Frequent travel has become part of life. Between speaking engagements, client meetings, and family vacations, enough miles have been logged with Delta to earn status year after year. Along the way, a few opinions have formed. Indianapolis and Sacramento are among the best airports in the country. They're easy to navigate, efficient, and make traveling just a little less stressful. Denver and Las Vegas? Let's just say they're on the opposite end of the list. After enough time in airports, one lesson becomes clear: no matter how carefully you plan, travel has a way of reminding you that you're not in control.
Over the years, I've experienced just about everything. Flights have been canceled. Connections have been missed. I've spent unexpected nights in hotels and waited far too long at baggage claim for luggage that never arrived. Most of those stories have become funny memories. They were inconvenient, but they weren't life-changing.
Every once in a while, however, something happens that isn't just an inconvenience. A family emergency forces someone to cancel a long-awaited vacation. A traveler becomes seriously ill overseas. An injury requires emergency medical treatment or transportation back to the United States. Those situations can quickly turn an enjoyable trip into a financial devastation.
People often ask us whether travel insurance is worth purchasing. Like many insurance questions, our answer is the same: it depends.
At Glidewell, we don't believe in buying insurance simply because it exists. We believe in protecting the things that could truly impact your financial future. One of the principles we talk about often is simple: insure what would financially devastate you and self-insure what would inconvenience you.
For some travelers, losing a few hundred dollars on a canceled hotel reservation would be disappointing but manageable. For others, losing several thousand dollars on a non-refundable international vacation would be a meaningful financial setback. The same is true for medical coverage. Many people assume their health insurance follows them wherever they travel, only to discover that international medical coverage is limited or nonexistent. Emergency medical evacuations alone can cost tens of thousands of dollars.
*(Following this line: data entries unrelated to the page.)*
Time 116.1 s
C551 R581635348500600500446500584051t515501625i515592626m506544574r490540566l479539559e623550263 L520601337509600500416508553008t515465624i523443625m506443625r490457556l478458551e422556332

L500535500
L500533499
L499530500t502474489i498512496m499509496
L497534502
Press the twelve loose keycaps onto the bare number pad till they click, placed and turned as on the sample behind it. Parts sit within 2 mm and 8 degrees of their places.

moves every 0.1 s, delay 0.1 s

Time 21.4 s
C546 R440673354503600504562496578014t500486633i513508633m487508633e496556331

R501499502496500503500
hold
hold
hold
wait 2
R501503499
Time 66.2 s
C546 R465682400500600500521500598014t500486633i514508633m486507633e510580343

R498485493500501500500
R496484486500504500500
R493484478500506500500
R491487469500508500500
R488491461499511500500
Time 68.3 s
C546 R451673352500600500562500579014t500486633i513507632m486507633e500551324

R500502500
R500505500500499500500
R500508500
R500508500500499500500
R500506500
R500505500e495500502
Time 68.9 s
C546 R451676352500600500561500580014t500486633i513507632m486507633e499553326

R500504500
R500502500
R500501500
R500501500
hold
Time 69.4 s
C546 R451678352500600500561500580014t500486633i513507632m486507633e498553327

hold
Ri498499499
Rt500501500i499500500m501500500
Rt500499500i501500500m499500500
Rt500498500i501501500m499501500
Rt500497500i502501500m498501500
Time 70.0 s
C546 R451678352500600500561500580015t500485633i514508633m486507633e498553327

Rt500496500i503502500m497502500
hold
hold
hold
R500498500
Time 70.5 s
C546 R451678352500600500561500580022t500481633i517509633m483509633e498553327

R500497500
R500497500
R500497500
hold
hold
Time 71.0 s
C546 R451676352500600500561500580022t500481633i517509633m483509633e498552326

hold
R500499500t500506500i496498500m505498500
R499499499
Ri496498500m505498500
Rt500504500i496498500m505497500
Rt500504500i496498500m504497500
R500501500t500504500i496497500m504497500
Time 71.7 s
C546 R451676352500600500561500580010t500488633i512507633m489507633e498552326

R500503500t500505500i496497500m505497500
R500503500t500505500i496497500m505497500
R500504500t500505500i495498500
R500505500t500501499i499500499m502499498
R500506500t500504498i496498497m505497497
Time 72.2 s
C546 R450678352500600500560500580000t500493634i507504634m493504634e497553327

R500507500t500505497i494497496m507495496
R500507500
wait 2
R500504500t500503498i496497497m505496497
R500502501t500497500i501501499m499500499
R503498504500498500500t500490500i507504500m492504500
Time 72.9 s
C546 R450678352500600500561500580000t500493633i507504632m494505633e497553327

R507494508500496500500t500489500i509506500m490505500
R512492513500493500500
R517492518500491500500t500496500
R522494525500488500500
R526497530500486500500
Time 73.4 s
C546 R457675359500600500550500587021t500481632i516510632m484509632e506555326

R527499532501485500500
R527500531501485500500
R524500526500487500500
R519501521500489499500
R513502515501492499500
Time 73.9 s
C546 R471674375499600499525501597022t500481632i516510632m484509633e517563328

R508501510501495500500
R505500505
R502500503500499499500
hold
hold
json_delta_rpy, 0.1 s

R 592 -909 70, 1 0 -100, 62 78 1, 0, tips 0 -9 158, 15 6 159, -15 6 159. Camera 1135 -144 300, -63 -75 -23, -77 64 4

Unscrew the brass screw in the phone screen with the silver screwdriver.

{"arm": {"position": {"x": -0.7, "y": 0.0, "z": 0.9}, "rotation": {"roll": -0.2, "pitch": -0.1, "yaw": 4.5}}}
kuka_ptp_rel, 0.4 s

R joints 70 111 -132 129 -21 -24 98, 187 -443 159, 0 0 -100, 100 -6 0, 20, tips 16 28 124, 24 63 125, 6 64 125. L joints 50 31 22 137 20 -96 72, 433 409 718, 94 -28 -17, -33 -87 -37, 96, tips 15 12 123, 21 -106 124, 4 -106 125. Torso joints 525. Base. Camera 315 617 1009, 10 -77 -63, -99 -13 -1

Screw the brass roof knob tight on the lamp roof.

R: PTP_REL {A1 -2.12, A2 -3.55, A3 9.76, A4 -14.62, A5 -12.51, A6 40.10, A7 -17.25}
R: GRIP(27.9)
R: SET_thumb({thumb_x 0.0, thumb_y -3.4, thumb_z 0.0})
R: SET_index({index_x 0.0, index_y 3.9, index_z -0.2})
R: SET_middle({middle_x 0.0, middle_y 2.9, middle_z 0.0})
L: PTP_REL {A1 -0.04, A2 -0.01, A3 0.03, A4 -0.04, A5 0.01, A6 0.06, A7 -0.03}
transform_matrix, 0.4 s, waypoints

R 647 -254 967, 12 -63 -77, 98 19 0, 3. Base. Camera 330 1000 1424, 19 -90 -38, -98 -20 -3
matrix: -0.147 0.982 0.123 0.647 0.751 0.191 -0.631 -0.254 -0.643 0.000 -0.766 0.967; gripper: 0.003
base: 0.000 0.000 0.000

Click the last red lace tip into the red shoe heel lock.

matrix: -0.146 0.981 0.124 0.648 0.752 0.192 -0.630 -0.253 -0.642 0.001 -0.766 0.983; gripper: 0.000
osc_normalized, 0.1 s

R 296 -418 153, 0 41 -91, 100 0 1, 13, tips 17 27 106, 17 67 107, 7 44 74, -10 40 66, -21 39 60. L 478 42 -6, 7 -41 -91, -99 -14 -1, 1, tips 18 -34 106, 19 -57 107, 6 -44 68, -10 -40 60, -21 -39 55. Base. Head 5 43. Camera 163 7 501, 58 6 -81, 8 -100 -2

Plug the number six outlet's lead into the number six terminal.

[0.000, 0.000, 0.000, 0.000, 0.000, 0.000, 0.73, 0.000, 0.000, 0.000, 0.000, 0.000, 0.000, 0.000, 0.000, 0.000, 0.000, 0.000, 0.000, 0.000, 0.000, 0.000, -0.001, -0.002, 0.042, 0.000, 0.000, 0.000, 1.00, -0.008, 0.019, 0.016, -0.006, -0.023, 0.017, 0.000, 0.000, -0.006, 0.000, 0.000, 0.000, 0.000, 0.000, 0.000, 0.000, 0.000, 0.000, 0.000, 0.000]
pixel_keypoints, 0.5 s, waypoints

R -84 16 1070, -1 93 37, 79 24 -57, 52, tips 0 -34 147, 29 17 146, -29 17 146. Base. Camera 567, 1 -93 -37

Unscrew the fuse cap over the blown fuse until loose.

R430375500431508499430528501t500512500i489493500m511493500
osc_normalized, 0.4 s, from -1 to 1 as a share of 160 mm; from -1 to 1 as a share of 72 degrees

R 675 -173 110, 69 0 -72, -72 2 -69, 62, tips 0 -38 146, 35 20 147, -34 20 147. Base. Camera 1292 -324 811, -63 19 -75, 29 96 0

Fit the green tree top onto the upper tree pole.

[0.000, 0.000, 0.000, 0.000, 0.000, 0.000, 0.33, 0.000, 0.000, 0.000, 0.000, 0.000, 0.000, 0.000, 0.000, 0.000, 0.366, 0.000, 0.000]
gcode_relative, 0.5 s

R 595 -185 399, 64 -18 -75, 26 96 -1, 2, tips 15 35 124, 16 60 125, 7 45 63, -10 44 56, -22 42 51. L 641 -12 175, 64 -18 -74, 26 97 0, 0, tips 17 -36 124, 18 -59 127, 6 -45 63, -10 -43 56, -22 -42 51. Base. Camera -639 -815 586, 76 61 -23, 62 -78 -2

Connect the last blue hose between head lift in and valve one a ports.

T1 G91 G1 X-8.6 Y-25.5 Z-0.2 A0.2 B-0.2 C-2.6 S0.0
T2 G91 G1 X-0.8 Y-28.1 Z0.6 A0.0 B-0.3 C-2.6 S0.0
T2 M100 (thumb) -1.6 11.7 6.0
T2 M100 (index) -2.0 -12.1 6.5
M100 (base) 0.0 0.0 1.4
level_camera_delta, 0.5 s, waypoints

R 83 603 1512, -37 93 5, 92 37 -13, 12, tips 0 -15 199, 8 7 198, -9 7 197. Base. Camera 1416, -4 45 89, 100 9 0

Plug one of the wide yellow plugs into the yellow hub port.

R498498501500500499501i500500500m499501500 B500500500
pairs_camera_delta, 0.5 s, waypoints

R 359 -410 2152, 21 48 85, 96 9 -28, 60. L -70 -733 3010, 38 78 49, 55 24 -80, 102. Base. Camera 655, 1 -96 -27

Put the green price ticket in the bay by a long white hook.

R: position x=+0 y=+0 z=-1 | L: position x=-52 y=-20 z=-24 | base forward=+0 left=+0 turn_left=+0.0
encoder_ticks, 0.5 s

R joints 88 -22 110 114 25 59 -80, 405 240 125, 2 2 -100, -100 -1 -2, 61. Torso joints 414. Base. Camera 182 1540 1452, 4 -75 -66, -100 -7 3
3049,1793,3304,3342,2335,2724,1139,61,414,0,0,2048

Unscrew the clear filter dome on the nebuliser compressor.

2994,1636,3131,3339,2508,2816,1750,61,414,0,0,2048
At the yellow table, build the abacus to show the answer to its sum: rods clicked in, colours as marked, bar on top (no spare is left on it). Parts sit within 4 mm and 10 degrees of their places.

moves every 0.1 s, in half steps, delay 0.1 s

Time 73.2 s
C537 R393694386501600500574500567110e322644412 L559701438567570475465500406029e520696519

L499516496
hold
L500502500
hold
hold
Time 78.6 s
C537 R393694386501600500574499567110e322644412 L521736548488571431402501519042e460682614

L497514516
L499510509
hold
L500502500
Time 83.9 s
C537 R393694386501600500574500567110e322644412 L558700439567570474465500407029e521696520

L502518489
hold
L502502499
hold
Before purchasing travel insurance, it's worth taking a step back and asking a few questions. How much of your trip is nonrefundable? Are you traveling internationally? What protections are already included through your credit card? If the unexpected happened tomorrow, could you comfortably absorb the financial loss?
Those questions matter far more than simply asking whether travel insurance is "good" or "bad."
Our goal has never been to recommend more insurance. It's to recommend the right insurance. Sometimes that means purchasing a policy. Other times it means recognizing that the risk is small enough to handle yourself.
After years of traveling, I've learned that delayed flights, missed connections, and lost luggage are simply part of the journey. They're an inconvenience, but they're rarely devastating. The purpose of insurance isn't to eliminate every inconvenience. It's to protect you from unexpected events that have the potential to change your financial future.
That's a philosophy that applies whether you're booking an international vacation, protecting your home, or planning for your family's future. Good insurance isn't about preparing for everything. It's about protecting what matters most.